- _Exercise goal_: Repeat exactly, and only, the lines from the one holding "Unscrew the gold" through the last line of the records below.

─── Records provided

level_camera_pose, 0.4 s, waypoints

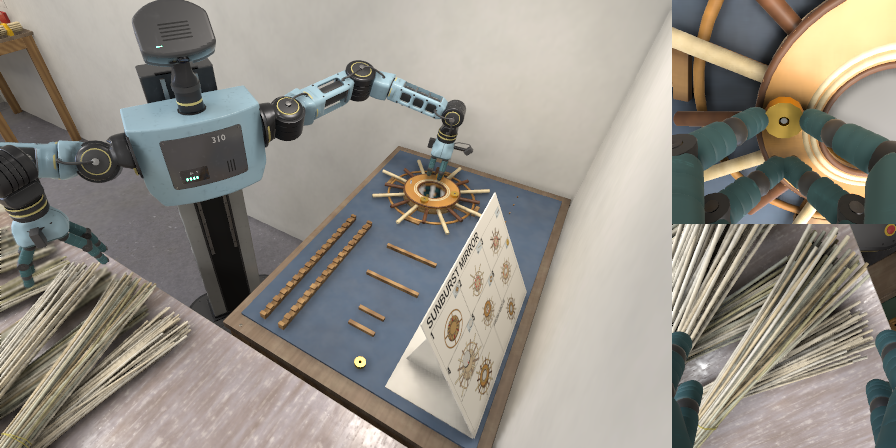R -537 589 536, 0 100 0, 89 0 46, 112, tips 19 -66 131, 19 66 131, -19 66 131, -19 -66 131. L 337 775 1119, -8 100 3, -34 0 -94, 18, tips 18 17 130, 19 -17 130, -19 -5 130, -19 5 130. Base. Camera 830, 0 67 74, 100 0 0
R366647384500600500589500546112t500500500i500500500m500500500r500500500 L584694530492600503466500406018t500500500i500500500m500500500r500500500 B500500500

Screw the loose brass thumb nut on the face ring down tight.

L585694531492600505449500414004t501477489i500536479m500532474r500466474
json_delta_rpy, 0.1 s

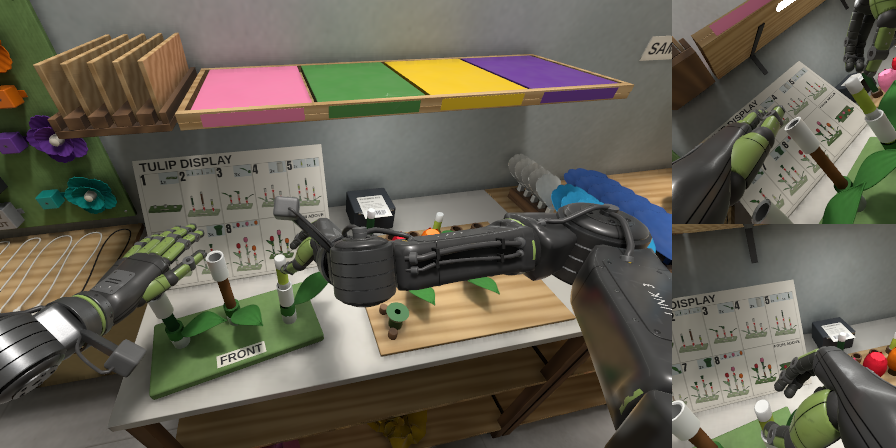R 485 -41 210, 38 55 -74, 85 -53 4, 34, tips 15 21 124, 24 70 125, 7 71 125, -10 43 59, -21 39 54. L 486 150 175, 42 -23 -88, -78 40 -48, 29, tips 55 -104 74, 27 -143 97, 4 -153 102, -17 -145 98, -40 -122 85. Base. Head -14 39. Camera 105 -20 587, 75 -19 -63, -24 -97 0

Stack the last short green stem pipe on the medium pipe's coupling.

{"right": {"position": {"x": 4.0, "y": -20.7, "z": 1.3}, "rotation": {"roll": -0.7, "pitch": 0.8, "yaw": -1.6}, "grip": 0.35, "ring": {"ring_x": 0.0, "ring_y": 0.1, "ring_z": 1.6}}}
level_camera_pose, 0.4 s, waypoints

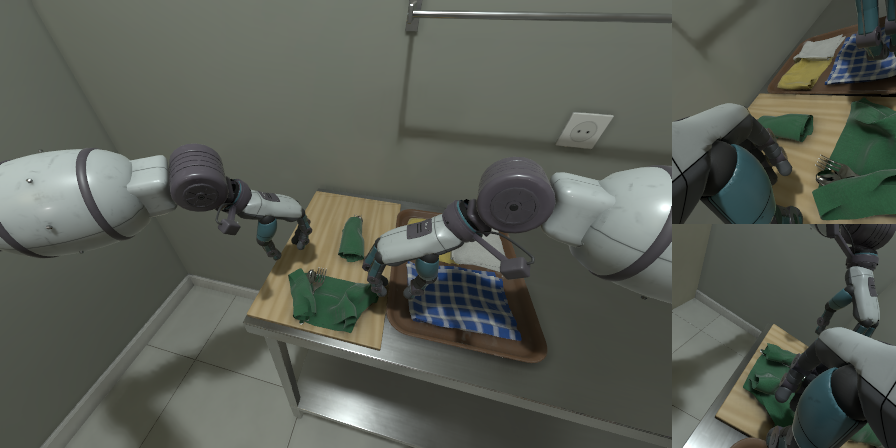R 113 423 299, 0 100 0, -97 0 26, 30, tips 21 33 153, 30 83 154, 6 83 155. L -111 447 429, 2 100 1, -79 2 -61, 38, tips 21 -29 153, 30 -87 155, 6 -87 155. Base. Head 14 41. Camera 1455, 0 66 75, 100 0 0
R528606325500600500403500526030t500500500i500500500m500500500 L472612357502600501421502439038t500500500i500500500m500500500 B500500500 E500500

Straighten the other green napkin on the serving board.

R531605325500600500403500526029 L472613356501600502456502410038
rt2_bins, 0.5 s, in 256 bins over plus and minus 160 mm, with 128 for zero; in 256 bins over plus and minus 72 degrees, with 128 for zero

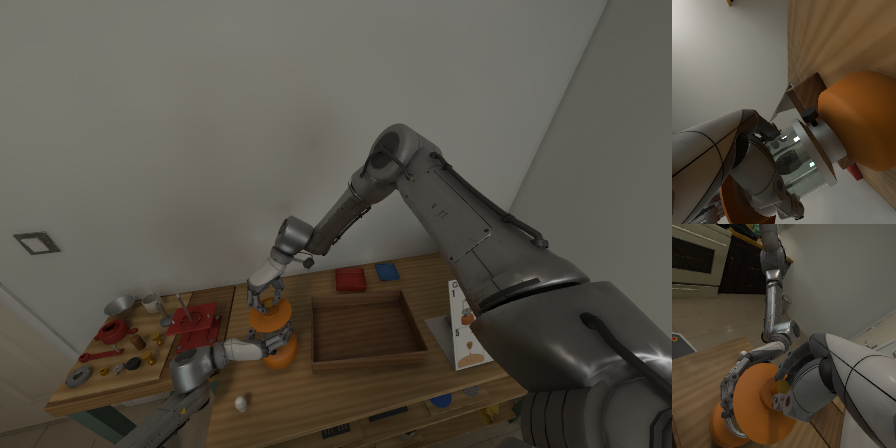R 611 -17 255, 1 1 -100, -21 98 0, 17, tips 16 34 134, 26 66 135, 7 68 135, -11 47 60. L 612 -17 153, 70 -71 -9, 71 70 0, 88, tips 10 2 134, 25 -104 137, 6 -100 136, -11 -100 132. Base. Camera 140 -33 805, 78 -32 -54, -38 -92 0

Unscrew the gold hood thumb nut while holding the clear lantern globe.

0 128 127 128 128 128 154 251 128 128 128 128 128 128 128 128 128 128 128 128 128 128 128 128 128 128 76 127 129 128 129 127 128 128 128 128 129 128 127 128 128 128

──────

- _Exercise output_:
Unscrew the gold hood thumb nut while holding the clear lantern globe.

0 128 127 128 128 128 154 251 128 128 128 128 128 128 128 128 128 128 128 128 128 128 128 128 128 128 76 127 129 128 129 127 128 128 128 128 129 128 127 128 128 128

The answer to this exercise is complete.